Among the patients in group I, there was a case of umbilical scar necrosis perceived 10 days after surgery (Fig. 43.10), requiring prolonged antibiotic therapy and with satisfactory resolution in only 4 months after surgery (Fig. 43.11). Another patient in this group (I) had mild dyspnea and right chest pain in the immediate postoperative period, with radiological diagnosis of atelectasis in the upper right lobe, and she was treated for 48 h with corticoid (hydrocortisone 500 mg IV every 6 h) and respiratory therapy with good evolution and hospital discharge 3 days after surgery [1].

Fig. 43.11

Patient in group I (“ex-obese”). One hundred and twenty days after healing of the necrotic area in the umbilical region

The third case of complication among the patients from group I was considered as a major complication (very serious), and it started at the end of the surgery (Fig. 43.12) when the patient presented hemodynamic instability, and a blood transfusion of a concentrated erythrocyte unity (CEU) was required. There was no improvement in the condition, and the patient remained hemodynamically unstable with coagulation disorder in the immediate postoperative period, requiring transfusion of three CEU. In the first 24 h after surgery, this third patient presented a severe history of coagulopathy, receiving the transfusion of 20 unities of fresh frozen plasma (FFP), eight unities of CEU, and two units of platelet concentration (PLT-C) with high debt by subcutaneous abdominal drain (over 2,500 ml of blood). Then, she was submitted to surgical reexploration, with diffuse bleeding (“drooling”) and lots of clots in the subcutaneous tissue being observed (Fig. 43.13). The patient was referred to the intensive care unit after the new surgery and kept the coagulopathy condition until the tenth day after the first surgery, being submitted to several blood transfusions during this period, eventually progressing to a respiratory infection and death 26 days after the first surgery, by septic shock [1].

Fig. 43.12

Patient in group I (“ex-obese”). Bleeding (“drooling”) increased and formation of clots during the first surgery

Fig. 43.13

Patient in group I (“ex-obese”). Surgical reexploration 24 h after abdominoplasty (first surgery), showing bleeding (“drooling”) and a large number of clots

43.4 Discussion

Currently, there is almost a consensus that the excessive bleeding that occurs in plastic surgeries carried out in patients that were previously submitted to reducing gastroplasties, with consequent massive weight losses, often implies the need of blood transfusions, and it can cause the formation of hematomas during the postoperative period [19, 20, 26, 34]. However, so far, there are few reliable studies that evaluate and quantify this bleeding [1–3, 17, 26].
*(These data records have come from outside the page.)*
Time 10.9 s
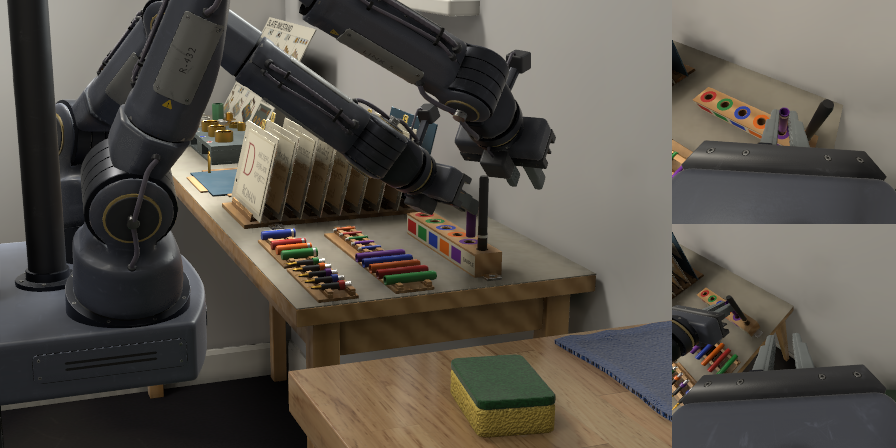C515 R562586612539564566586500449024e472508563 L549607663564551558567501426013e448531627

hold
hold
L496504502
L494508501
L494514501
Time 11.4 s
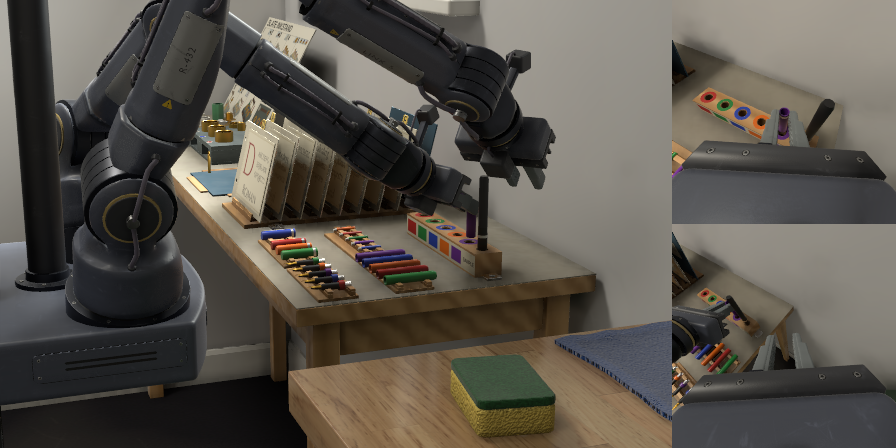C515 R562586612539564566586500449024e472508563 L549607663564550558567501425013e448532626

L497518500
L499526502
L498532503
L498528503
The data presented by Souto et al. in 2012 [2] and in 2010 [3] and by Souto in 2009 [1] allow us to state with certainty that increased bleeding occurs during abdominoplasty procedures performed in patients previously submitted to bariatric surgery when compared with patients that were never obese [1–3]. There is no more doubt that there is a major bleeding than expected in “ex-obese” patients (group I) and it is essential to understand why this occurs.
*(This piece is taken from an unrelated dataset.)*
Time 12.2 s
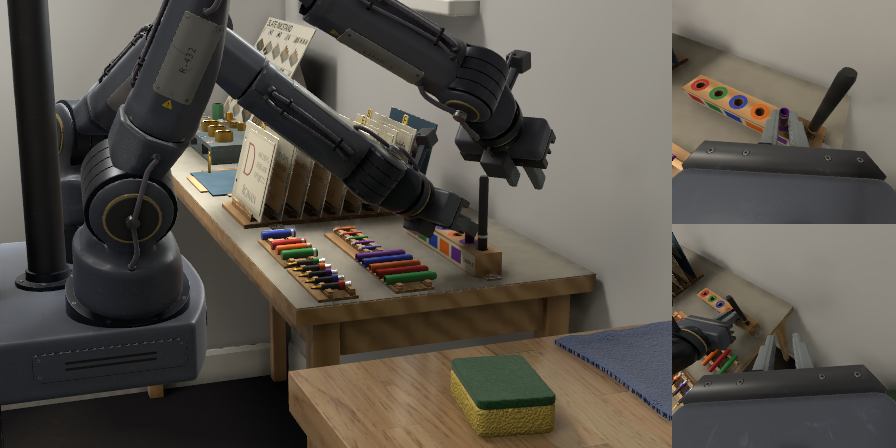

Obesity, even appearing as a residual or recent state, predisposes the organism to systemic inflammatory conditions (proinflammatory state) [35], which may lead to an increase in circulating serum levels of interleukin-6 [36], tumor necrosis factor alpha [37], and C-reactive protein [38]. The increased production of these proinflammatory substances may determine systemic changes such as metabolic syndrome, diabetes, and atherosclerosis through increased resistance to insulin or endothelial dysfunction [39], which could eventually cause changes in hemostasis causing the major bleeding observed in the patients in group I (“ex-obese”). To rule out this possibility and to reduce the risk of interference in the results caused by the recent obesity condition or weight variation in the postoperative period, in 2009, Souto [1] studied only “ex-obese” patients with stable weight for at least 6 months, as recommended by other authors [40, 41].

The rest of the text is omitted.